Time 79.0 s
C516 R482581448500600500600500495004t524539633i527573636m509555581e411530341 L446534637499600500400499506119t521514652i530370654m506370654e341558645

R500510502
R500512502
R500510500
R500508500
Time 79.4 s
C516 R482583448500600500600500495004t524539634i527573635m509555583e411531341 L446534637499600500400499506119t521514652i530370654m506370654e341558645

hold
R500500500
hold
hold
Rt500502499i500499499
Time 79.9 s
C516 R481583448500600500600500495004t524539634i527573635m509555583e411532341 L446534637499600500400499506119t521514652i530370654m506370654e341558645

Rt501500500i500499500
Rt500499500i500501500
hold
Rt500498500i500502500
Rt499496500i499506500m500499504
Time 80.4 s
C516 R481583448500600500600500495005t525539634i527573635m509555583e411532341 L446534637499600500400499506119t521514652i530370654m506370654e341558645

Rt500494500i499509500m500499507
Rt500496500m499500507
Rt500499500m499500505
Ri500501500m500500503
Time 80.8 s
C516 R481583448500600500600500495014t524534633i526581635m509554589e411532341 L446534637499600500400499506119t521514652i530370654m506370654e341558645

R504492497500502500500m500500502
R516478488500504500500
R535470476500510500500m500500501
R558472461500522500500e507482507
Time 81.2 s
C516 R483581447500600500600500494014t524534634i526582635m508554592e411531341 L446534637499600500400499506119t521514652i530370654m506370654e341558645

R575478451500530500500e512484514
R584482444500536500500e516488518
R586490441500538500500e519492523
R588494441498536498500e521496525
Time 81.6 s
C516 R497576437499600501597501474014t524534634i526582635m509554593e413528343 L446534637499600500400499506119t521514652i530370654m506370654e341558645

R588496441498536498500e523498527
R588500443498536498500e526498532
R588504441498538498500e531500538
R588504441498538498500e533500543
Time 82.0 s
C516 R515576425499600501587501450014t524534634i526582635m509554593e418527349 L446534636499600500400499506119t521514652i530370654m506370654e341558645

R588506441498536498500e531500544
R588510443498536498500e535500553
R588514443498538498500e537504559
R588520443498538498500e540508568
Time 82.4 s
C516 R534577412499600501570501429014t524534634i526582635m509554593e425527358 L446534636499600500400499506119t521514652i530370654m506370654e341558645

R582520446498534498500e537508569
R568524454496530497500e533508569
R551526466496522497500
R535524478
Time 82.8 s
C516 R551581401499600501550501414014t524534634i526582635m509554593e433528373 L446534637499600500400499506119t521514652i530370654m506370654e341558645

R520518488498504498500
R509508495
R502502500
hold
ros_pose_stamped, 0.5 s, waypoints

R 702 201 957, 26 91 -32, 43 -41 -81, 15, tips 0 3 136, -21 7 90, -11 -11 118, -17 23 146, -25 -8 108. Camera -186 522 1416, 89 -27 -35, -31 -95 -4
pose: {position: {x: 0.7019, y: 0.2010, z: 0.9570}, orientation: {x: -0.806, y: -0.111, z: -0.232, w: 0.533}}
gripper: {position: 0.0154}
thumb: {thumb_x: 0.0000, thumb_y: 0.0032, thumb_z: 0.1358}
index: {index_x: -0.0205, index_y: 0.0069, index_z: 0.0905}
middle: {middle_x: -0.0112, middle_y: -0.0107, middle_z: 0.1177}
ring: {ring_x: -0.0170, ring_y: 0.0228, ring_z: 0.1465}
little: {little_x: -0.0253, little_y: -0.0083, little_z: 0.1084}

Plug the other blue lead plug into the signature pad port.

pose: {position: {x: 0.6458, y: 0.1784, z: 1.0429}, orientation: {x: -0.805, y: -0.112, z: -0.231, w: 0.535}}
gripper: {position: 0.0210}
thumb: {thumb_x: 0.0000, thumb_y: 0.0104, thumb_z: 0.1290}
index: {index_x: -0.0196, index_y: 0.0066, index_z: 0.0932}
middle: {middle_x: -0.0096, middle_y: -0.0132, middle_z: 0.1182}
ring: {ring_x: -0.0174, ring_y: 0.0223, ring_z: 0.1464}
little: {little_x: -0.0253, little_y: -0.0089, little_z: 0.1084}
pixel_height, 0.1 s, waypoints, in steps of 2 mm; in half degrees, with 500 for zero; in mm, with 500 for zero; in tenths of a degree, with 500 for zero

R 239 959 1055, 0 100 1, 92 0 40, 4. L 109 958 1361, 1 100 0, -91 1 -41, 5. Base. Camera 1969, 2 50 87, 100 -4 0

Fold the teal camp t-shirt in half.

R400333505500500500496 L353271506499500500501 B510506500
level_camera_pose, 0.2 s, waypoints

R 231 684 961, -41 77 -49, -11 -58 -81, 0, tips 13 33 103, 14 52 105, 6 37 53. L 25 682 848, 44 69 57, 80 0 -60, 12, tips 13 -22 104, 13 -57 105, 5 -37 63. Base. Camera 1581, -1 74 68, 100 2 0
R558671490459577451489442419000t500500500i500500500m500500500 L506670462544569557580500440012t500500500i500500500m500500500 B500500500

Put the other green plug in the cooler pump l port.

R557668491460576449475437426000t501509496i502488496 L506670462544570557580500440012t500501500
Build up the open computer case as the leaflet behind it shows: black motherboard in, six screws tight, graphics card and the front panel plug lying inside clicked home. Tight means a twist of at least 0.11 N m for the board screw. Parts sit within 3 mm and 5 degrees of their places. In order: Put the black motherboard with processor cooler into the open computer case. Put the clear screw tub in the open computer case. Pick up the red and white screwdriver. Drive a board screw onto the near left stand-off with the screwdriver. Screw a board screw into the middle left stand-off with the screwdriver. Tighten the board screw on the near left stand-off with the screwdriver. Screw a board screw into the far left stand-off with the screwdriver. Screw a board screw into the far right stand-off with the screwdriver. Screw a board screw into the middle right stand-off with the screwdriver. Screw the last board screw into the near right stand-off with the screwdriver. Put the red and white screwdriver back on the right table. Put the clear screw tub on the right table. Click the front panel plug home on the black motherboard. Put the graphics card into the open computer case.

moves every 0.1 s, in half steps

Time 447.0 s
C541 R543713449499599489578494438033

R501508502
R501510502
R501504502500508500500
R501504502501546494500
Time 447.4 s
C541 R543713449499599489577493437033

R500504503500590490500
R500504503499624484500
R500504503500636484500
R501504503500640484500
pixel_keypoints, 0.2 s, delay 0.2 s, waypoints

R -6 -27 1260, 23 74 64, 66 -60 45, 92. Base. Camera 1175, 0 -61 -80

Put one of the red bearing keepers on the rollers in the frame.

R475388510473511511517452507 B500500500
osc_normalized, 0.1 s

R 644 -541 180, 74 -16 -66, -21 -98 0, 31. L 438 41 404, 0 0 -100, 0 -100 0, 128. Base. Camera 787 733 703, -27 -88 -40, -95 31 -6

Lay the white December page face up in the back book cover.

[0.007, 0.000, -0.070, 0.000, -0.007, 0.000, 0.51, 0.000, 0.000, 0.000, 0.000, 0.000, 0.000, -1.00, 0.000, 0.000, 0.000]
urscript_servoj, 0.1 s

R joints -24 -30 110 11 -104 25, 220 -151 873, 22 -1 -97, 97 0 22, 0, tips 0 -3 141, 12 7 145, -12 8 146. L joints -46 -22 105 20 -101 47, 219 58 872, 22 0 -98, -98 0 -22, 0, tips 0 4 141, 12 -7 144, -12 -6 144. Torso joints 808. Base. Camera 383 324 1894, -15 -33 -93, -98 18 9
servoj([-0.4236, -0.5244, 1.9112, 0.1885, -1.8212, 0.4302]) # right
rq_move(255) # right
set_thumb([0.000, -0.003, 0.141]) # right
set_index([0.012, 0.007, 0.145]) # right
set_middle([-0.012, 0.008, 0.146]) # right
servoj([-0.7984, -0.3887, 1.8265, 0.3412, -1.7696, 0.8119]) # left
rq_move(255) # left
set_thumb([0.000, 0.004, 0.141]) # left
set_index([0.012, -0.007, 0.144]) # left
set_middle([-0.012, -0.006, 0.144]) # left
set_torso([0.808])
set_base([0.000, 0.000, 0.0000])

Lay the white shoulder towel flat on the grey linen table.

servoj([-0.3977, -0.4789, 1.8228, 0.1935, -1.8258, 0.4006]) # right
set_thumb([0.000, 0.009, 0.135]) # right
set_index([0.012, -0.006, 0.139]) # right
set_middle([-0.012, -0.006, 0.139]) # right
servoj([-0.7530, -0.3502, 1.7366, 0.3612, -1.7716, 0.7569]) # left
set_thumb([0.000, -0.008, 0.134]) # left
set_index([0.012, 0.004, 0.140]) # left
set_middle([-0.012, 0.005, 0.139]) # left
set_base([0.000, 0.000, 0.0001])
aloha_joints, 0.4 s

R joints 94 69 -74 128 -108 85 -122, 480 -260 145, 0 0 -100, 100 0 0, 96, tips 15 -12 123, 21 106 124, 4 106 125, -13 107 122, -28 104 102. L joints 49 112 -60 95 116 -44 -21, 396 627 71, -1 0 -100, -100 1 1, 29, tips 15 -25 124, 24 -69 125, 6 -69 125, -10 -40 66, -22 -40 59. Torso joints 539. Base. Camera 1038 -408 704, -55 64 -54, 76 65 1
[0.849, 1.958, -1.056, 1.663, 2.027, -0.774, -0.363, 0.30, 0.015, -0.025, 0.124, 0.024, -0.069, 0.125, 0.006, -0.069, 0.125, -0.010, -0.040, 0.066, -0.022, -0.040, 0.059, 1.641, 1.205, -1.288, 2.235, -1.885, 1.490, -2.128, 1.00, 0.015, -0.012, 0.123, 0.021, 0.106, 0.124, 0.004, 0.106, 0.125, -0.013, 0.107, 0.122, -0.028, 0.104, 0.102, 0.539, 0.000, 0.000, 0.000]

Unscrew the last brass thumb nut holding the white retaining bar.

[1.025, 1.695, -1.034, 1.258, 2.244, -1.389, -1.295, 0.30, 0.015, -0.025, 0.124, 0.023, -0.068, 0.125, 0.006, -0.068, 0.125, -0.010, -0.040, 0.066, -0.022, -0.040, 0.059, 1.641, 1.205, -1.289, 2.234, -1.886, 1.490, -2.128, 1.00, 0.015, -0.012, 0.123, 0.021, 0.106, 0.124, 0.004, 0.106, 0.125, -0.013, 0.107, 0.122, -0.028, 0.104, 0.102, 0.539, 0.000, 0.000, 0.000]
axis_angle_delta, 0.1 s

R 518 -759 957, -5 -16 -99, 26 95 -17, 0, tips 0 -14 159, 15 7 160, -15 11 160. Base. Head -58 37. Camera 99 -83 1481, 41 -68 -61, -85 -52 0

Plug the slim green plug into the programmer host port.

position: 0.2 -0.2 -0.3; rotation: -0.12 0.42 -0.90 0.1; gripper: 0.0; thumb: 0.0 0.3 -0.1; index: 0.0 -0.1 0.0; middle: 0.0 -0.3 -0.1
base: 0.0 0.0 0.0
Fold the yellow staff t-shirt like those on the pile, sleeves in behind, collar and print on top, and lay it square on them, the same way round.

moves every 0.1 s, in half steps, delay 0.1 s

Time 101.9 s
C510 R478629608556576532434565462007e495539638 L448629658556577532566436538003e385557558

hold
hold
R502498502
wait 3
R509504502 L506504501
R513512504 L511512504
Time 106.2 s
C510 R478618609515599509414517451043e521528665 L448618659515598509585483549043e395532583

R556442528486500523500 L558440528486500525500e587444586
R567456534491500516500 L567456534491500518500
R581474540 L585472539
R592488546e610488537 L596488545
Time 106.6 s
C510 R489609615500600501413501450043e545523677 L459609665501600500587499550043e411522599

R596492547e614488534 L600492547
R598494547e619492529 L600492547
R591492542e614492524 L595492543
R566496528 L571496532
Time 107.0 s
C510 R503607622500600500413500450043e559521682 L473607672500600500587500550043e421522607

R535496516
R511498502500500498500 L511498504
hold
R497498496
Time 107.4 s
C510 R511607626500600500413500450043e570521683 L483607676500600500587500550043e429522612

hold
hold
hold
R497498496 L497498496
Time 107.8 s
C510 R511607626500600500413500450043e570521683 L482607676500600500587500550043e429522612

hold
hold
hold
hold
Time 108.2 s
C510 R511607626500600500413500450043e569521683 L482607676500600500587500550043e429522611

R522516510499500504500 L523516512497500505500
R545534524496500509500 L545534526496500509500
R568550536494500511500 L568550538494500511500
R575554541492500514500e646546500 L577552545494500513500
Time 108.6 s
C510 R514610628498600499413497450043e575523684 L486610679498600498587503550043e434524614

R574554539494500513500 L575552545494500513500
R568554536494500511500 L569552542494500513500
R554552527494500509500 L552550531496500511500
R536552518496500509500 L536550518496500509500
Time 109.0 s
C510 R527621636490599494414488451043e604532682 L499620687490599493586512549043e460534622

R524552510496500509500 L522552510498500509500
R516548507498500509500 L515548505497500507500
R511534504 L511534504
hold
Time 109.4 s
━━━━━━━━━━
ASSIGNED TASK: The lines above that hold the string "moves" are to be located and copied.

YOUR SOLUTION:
moves every 0.1 s, in half steps
moves every 0.1 s, in half steps, delay 0.1 s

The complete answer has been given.